很久很久以前,有两个根基深厚,旁枝繁多的大户氏族文家和池家世居在青州。两家虽不算怎么亲密,却也彼此相安无事,从未有过什么冲突。
这一年秋天,池夫人的内侄女,一个闺名玳湄的秀雅少女因父母双亡投靠至池家。夫人念着亡弟的情份,待之如亲生,玳湄姑娘的饮食起居、服饰仆从都与池家的少爷小姐们无异,还在原由少爷小姐们独享的后花园为她新建了一座绣楼。
后花园是池家最精美雅致的园林,新绣楼与少爷小姐的居处比邻而起,也有三面回廊,面面开着雕花大窗。站在绣楼上可以眺望到很远的地方,不过大部分视野还是那片龙吟细细、凤尾森森的竹林。
玳湄便是在这个瑟瑟的季节里第一次看见那个白衣男子的。
他首次露面是在玳湄搬入绣楼后的第二个月。在竹林深处,飘飘的衣衫在绿幽幽的竹影下微泛莹光。因为距离太远,玳湄看不清他的面目,只觉得他一直在偷偷地朝绣楼这边看,久久都不愿离去。
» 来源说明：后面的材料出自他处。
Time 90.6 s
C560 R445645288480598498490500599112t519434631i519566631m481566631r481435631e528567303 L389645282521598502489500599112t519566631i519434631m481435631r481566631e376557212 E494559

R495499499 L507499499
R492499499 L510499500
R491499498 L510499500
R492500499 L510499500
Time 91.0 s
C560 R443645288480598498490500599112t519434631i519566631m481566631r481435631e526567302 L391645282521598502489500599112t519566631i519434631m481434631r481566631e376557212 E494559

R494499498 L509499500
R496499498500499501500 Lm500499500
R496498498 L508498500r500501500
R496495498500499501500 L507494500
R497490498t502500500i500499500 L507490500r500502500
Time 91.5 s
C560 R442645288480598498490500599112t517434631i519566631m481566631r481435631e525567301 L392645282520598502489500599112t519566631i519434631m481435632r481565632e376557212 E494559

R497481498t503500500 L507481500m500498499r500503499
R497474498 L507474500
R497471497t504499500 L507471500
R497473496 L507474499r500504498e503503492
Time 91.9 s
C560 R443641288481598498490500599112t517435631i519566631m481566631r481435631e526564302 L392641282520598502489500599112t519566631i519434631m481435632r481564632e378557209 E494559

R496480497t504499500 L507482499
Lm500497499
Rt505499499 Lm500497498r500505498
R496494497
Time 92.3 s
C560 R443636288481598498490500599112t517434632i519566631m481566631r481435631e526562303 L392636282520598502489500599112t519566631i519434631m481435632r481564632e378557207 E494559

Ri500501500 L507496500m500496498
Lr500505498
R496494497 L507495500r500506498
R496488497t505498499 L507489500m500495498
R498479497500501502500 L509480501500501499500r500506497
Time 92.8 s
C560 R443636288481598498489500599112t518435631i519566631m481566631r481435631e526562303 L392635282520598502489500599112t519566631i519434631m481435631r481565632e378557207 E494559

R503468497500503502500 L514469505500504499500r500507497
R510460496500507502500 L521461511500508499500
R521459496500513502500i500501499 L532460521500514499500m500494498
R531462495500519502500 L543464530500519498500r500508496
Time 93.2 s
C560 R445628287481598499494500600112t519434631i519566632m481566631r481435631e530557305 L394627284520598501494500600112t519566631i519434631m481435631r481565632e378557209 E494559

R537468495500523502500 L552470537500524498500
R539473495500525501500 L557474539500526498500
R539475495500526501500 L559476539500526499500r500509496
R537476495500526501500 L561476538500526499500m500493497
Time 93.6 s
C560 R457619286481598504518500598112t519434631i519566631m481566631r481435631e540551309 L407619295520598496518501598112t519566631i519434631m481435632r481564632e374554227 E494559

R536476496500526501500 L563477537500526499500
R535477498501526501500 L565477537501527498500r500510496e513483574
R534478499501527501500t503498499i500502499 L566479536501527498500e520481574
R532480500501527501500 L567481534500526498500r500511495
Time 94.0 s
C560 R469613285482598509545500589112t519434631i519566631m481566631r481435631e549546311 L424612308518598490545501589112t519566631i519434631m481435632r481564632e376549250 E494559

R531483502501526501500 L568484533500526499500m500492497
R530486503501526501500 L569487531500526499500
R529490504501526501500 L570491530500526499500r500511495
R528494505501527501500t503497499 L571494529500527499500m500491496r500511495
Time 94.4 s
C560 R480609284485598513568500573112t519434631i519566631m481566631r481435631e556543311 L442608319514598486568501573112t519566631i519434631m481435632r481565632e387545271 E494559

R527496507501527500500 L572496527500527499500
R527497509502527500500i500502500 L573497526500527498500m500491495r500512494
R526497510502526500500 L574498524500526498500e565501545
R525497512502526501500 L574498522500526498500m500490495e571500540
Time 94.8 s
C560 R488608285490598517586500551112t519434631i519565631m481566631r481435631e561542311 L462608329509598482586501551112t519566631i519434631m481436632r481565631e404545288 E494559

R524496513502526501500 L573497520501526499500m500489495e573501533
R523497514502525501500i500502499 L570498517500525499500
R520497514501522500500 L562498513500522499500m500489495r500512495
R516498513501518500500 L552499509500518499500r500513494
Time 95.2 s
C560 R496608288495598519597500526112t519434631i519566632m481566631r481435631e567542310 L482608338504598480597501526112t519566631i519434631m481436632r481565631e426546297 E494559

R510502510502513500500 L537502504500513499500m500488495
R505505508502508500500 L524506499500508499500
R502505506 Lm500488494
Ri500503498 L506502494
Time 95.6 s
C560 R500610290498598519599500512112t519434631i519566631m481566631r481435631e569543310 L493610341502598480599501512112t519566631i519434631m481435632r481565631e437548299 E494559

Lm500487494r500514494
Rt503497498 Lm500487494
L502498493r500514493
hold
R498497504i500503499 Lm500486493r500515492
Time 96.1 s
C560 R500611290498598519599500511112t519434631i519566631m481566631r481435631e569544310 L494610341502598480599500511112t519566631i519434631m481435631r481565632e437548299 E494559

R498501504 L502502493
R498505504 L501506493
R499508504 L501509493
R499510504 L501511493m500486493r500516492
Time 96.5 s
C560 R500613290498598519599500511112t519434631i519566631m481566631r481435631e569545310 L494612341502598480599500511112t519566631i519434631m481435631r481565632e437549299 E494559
第二天他走得近了一些,在竹帘后亦可看见清眉如剑、黑眸如星的俊逸面容,只是那疏阔的眉宇间总萦绕着一股忧郁的气质,使他整个人看起来分外的落寞与萧索。
玳湄打开了窗。
白衣男子缓缓举起手中的洞箫,幽幽咽咽地吹了起来。箫声婉转悠扬,只是伴随着竹枝细沙,听着过于凄清高亢了些,如遇缕缕秋风卷过,便会断断续续的如泣如诉。
玳湄突然觉得自己眼中有泪。泪眼迷离中那白衣男子挺秀的身影似模糊,又似更清晰。
他吹了很久很久,薄暮时分才依依不舍的离去,临走时还抬头朝着玳湄郁郁的一笑。
那笑意淡淡的,却有着化不开的浓浓清愁。玳湄感觉自己的眉梢眼角、鬓丝口齿都印上了这个笑,软软的、柔柔的、凉凉的却又暖暖的,说不清也道不明的味道。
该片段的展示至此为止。